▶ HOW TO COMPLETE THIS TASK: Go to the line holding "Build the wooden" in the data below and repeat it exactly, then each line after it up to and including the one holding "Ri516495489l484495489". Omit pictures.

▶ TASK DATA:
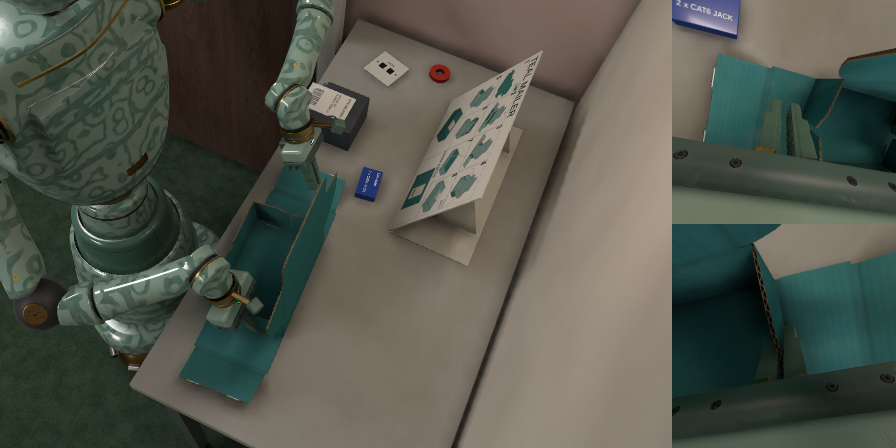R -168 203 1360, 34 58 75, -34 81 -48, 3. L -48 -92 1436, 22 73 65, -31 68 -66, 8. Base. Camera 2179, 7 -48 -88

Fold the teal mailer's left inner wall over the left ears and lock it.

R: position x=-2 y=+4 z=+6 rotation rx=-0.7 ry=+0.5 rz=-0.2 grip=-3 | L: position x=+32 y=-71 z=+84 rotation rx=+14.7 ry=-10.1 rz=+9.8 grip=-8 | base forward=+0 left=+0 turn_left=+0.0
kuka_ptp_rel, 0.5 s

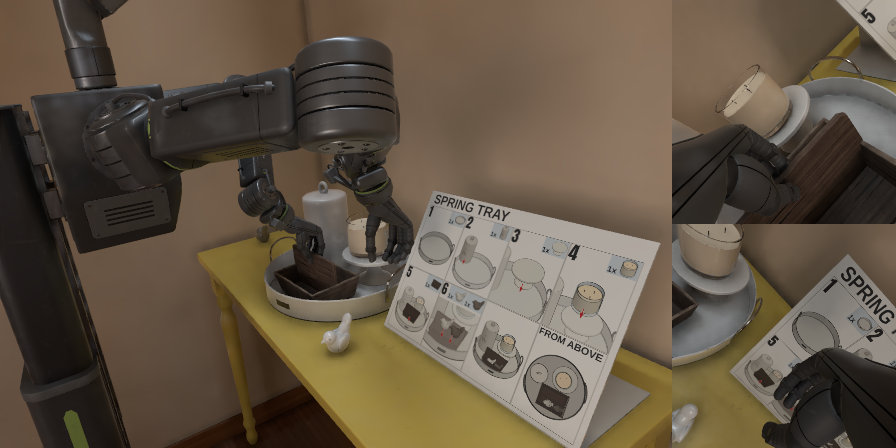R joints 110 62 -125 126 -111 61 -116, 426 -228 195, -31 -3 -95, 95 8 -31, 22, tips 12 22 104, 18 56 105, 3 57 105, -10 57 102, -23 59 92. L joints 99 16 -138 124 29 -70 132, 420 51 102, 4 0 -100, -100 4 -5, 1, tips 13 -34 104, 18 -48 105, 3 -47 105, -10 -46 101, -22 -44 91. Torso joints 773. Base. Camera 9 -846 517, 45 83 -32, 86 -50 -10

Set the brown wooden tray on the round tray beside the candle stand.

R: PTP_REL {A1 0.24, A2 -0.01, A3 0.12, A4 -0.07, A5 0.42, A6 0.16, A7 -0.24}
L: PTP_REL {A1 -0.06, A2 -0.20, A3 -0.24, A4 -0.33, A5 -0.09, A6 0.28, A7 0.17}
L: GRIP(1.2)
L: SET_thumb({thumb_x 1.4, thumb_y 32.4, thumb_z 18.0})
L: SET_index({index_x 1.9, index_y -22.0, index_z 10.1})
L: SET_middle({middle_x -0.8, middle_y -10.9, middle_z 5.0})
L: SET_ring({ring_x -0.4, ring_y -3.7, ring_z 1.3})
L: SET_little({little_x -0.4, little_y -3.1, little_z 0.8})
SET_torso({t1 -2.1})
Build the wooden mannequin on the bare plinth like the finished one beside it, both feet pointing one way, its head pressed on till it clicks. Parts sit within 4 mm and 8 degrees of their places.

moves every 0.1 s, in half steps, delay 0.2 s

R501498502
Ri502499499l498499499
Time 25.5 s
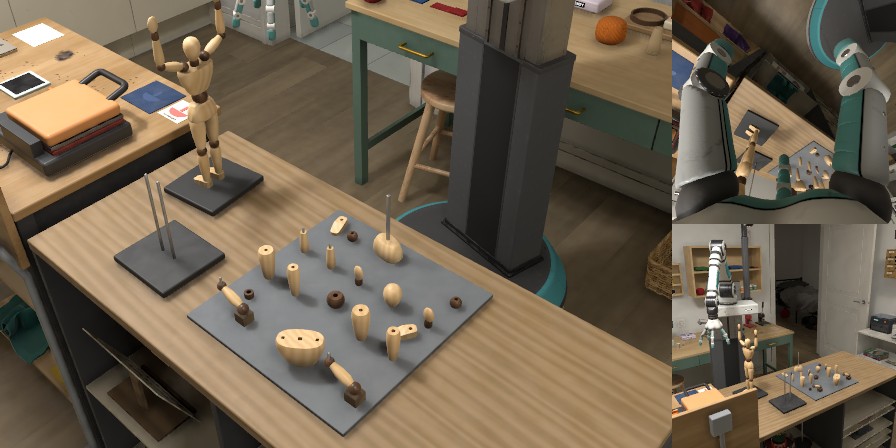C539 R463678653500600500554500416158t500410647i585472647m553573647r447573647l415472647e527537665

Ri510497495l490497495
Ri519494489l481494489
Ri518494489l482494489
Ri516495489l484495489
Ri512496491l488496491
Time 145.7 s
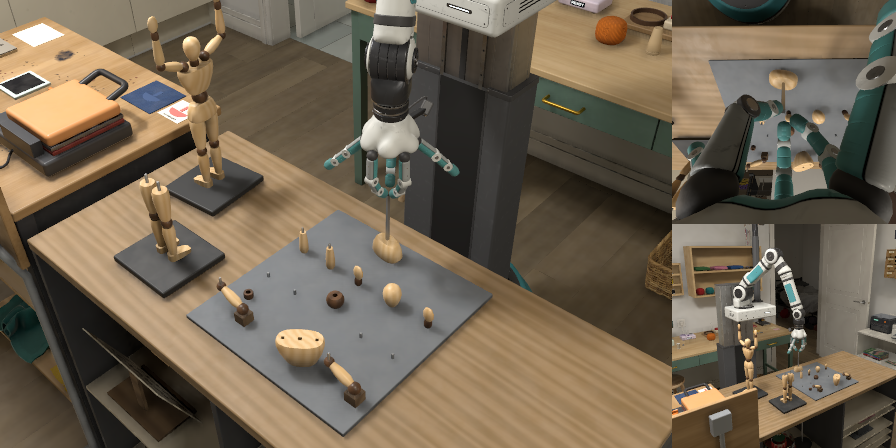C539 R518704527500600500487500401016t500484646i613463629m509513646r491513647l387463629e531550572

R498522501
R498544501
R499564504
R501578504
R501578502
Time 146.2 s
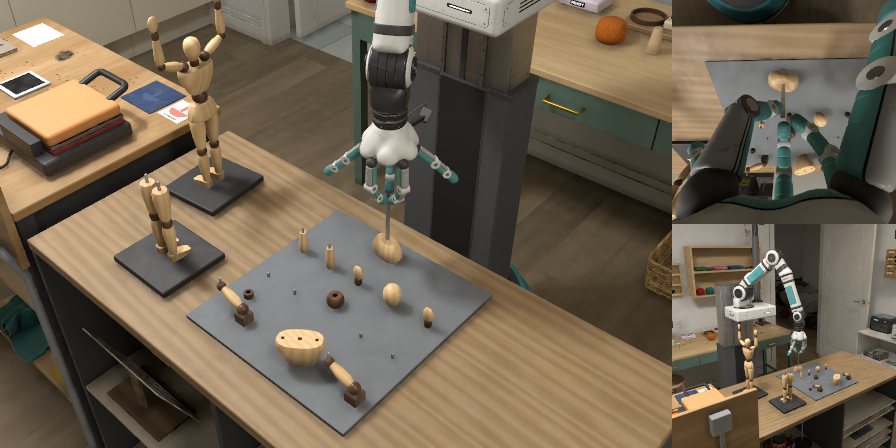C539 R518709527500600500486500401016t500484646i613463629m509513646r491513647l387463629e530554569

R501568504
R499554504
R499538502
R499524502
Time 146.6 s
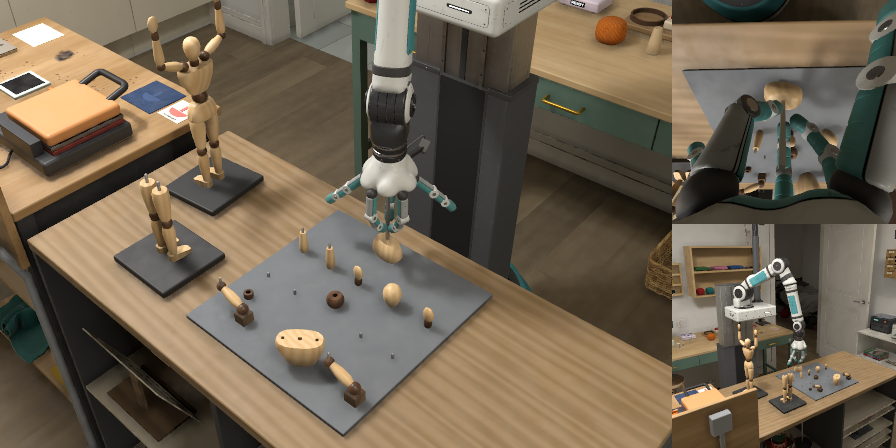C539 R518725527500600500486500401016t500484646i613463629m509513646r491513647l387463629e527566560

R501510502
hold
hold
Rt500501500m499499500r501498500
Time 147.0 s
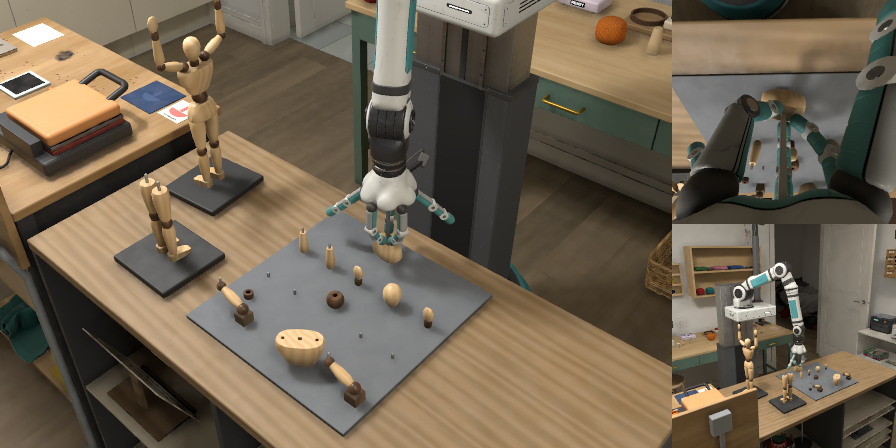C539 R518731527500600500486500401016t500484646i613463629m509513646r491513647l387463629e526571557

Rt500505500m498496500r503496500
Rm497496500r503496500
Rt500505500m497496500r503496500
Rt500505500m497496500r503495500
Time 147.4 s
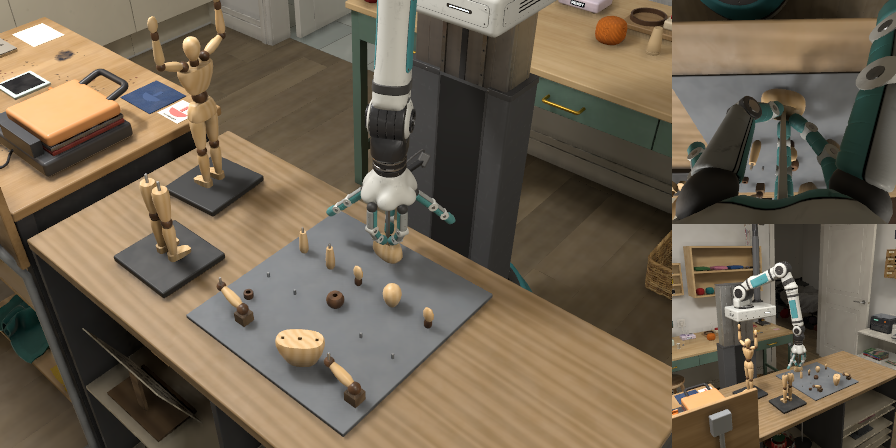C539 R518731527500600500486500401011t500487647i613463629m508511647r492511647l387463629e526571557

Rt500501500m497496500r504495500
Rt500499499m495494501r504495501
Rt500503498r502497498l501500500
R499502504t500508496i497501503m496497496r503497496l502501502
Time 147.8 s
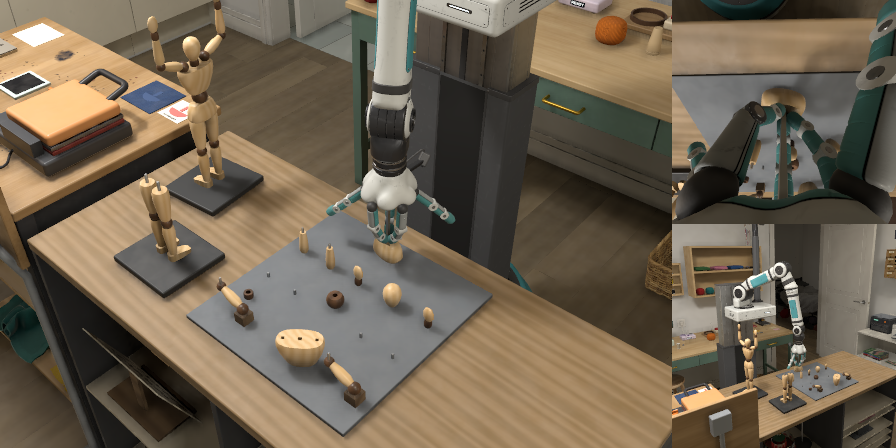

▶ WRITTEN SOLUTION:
Build the wooden mannequin on the bare plinth like the finished one beside it, both feet pointing one way, its head pressed on till it clicks. Parts sit within 4 mm and 8 degrees of their places.

moves every 0.1 s, in half steps, delay 0.2 s

R501498502
Ri502499499l498499499
Time 25.5 s
C539 R463678653500600500554500416158t500410647i585472647m553573647r447573647l415472647e527537665

Ri510497495l490497495
Ri519494489l481494489
Ri518494489l482494489
Ri516495489l484495489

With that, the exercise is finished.